[arin-ppml] Policy question
Jimmy Hess
mysidia at gmail.com
Thu Sep 20 00:31:18 EDT 2012
On 9/19/12, Steve Noble <snoble at sonn.com> wrote:
> It's an interesting subject. It must rely on what ARIN defines authorized
> If the object is protected by an email address, the person with the
> email address would be assumed to be authorized. If protected by PGP,
> MD5 or CRYPT-PW, then the same thing would apply.

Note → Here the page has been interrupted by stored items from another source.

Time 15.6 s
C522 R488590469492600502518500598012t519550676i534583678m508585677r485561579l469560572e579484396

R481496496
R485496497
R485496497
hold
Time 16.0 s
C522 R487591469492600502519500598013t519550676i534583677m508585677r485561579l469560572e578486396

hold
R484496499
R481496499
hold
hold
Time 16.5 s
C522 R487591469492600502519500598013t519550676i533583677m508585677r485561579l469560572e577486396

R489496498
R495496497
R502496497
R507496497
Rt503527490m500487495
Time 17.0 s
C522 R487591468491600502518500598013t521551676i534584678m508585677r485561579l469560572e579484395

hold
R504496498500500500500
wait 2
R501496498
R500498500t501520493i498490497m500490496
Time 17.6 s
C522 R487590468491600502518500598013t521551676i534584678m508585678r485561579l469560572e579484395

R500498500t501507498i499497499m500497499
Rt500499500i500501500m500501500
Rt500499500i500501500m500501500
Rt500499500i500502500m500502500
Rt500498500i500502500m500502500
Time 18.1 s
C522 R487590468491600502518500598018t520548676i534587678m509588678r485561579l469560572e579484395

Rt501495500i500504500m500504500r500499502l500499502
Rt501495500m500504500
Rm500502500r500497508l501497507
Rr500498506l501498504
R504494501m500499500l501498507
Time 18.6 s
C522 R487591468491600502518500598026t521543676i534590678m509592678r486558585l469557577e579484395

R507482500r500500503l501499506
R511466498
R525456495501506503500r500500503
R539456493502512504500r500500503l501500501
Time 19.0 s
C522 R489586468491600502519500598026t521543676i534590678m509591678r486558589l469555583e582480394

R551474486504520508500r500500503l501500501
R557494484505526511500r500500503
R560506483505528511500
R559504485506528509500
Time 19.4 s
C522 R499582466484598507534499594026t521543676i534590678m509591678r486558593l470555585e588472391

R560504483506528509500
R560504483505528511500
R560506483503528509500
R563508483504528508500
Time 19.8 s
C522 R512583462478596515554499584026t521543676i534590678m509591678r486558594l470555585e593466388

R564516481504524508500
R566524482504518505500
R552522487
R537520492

If someone steals
ARIN doesn't allow you to register a PGP key with them anymore, to
sign templates with, MD5 and CRYPT-PW are also not options, so only
relatively insecure means are available to authenticate requests:
namely, an API key, a static token which must be generated once,
and then sent in plaintext over e-mail with each request, which could
be subject to abuse if mail was intercepted by an attacker, but that
is the only method of authentication for e-mail templates that I am
aware of.
It is possible that someone unauthorized to make a change to an entry,
could gain control of the e-mail address, then they could review old
mail in the "Sent Items" folder to collect the API key, and would
"appear authorized" to send new templates, and initiate an
unauthorized request to allocate, transfer, or change contact info on
address resources, as far as the automated system is concerned it
would validate as "authorized", but
actually, it would be an unauthorized change, hopefully subject to
policy such as that.
> If ARIN means by hacking the database (literally), then that would
> certainly be a issue that they would deal with but that would not
> affect a company who is authorized to modify the object.